Our family used to go to sugaring when I was a kid. The last time I sugared was when I was 34.
At the end we were tapping about 40 acres of bush with gravity feed plastic lines.
We never did use vacuum systems.
Plastic spiles and tubing let you run a lot of taps to a central collection point. Sometimes you can feed or pump the sap straight to the sugar shack.
We used an evaporator pan instead of kettles. It was about 10 feet long and three feet wide. It cooked enough water off that you could pull thin syrup continously from the low end and finish evaporating it in a smaller finishing pan.
You will want spiles, an auger and buckets if you just want to tap a few trees. Metal spiles are pretty much antiques now. I have seen a few at auctions cheap.
Plastic ones are actually nicer to use.
You figure the number of spiles in a tree by how thick the trunk is at chest height.
A tree a foot thick gets one tap, a foot and a half tree gets two, and two foot diameter and above gets three or four taps.
Most of the spiles are made of plastic now. If you had to you could make them out of plastic, wood or metal pipe.
Usually you drill about a 3/8 or 1/2 inch diameter hole about 2and1/2 inches into the tree. The diameter of the hole depends on the size of the spile.
Only drive the spile in enough to seal (and support the pail), driving spiles too hard makes them likely to leak.
It also insreases the damage to the tree.
Spiles need to be vented at the top. The old drip spiles were naturally vented but some of the newer ones meant for plastic vacuum line systems are sealed.
You only tap a tree every other year, that gives it a chance to recover.
You should expect about 30 gallons of sap from each tap for the time the sap is running. But it might be as low as 10 gallons or as high as fifty.
Sap needs to be strained before boiling it,
and filtered after boiling. You will get some crystals of minerals out of the sap as you get to syrup temperature. It is called sugar sand and it might be harmless, but who wants gritty syrup. Note that sugar sand is not sugar, it is other minerals from the sap.

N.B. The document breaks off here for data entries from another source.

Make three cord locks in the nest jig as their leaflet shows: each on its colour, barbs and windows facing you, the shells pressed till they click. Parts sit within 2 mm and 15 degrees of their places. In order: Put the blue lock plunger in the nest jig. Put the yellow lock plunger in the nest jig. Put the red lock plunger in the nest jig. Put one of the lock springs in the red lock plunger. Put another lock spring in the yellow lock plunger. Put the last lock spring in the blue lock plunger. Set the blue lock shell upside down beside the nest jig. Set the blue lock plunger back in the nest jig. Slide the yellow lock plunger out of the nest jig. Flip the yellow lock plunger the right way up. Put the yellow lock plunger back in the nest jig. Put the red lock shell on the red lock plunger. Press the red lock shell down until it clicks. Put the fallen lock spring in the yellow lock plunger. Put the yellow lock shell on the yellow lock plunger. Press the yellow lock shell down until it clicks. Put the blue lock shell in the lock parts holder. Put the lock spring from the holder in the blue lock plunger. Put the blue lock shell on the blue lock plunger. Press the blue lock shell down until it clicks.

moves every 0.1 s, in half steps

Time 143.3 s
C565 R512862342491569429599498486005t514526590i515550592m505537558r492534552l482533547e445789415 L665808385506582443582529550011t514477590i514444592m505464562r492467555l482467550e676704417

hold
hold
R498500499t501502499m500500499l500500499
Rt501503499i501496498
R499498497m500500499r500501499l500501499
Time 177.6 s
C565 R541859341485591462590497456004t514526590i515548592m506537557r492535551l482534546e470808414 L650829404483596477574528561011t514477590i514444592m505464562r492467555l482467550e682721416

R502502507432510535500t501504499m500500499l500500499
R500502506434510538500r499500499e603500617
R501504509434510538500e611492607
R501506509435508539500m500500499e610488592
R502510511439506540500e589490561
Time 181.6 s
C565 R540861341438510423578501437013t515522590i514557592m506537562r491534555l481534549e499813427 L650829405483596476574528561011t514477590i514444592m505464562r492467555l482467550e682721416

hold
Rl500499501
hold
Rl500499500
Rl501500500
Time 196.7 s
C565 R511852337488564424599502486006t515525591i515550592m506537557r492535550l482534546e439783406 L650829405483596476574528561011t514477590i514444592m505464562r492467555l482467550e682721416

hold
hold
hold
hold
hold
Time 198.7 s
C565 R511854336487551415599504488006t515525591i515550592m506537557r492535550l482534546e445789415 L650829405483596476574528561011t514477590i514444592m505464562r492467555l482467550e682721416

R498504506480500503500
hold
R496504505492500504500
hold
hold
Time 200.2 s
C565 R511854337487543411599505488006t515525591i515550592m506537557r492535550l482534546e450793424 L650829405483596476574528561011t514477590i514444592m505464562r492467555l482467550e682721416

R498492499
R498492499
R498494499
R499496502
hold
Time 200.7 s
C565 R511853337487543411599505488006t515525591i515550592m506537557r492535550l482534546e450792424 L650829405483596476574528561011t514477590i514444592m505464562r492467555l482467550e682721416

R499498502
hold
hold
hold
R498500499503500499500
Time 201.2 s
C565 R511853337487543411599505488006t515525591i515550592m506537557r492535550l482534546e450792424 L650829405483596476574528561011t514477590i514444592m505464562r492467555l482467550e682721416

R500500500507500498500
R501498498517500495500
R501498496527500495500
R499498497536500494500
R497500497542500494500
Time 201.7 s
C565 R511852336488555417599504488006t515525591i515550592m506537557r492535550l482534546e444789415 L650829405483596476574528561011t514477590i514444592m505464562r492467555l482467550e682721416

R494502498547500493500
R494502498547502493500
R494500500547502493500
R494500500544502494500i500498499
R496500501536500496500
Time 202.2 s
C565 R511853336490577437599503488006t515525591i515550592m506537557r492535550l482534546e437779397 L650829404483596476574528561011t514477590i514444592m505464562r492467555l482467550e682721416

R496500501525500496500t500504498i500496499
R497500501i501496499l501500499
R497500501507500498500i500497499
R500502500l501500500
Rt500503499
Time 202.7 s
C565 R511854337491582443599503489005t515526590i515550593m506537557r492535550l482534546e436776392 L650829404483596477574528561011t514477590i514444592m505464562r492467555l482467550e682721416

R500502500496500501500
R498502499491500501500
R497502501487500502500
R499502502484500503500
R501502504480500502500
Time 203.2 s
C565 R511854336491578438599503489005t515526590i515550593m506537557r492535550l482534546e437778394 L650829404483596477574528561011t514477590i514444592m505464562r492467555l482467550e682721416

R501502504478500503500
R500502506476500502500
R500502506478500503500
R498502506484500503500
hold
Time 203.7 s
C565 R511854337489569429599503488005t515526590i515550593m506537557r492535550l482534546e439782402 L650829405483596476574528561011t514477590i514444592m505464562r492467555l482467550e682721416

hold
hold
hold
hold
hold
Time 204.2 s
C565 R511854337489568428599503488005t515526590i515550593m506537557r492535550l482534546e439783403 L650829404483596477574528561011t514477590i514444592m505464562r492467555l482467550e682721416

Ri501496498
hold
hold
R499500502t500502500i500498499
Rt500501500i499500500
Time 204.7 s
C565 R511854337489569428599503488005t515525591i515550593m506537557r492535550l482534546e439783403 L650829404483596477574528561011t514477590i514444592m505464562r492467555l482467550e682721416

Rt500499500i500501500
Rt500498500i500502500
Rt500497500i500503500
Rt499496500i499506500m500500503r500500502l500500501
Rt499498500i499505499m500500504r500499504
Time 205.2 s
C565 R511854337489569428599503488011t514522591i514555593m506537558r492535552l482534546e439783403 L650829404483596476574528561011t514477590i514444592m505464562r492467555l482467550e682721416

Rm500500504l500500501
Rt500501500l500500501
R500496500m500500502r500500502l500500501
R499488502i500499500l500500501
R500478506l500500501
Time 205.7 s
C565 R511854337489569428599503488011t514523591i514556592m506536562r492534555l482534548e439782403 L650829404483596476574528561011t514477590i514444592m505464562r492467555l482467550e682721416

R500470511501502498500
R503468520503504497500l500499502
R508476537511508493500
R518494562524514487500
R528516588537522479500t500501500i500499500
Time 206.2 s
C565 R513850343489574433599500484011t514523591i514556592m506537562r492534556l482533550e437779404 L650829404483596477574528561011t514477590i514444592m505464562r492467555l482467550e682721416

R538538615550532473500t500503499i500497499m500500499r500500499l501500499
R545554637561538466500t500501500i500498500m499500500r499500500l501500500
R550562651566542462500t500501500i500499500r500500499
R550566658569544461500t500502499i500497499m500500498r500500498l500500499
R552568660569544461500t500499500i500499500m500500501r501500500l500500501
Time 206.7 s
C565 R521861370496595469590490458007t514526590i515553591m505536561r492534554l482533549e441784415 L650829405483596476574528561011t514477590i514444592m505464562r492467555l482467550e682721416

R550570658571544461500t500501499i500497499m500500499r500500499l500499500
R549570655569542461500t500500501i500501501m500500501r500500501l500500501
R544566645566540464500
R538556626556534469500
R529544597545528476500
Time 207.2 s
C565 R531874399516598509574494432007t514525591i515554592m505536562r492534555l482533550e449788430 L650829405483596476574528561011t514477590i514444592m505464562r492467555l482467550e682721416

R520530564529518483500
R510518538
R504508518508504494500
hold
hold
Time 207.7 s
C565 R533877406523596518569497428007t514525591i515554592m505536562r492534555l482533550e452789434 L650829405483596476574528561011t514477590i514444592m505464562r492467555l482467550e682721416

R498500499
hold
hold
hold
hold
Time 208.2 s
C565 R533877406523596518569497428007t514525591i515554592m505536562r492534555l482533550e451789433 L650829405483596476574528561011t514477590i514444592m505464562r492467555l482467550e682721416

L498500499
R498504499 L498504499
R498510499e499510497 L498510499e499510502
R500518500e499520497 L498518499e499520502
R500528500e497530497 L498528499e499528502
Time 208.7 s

I mentioned syrup temperature. This is just like making candy.
As you evaporate the water the boiling temperature goes up. You can evaporate at lower temperature than boiling but then you have a hard time measuring how strong the syrup is.
You are looking for a temperature 7F above water's boiling point for syrup.
If you go farther than that you start to get taffy and fudge followed by hard sugar. Soft sugar is about 32F above water boiling, hard maple sugar comes at about 42F above the boiling point of water.
Note that I did not say degrees above 212F because water boils at different temperatures depending on the air pressure. This varies both with altitude and local weather systems. You need to check your thermometer in boiling water everyday you are evaporating sap and work from that measurement.
You need to be careful not to burn your sap.
If you burn the sap by trying to boil too fast the bottom of the sap in the pans caramelizes and the sap becomes dark looking and tastes more like caramel than maple.
That is why I keep saying the idea is to evaporate the sap instead of boiling it away.
#1 maple syrup should be light amber like clover honey.
So heat gently, a nice simmer.
One other thing is the sap becomes worse as the season progresses and by the time the buds are starting to break the sap is too buddy to use as syrup. It get a strange flavour, starts to go ropey in the pails and tastes bad.
One of my favourite things as a kid was drinking the sap straight from the tree.
It does take about 40 to one from sap to syrup, but that is on average.
If you have real sweet trees it might be as good as 30 to 1, or if they are not sweet as poor as 50 to 1.
Birch has a lot thinner sap. When we tried boiling it ran about 80 to 1 and nobody liked the flavour much.
Ps. boil down the sap every day or refrigerate it. If you let it sit around it will go rotten and that is no good at all.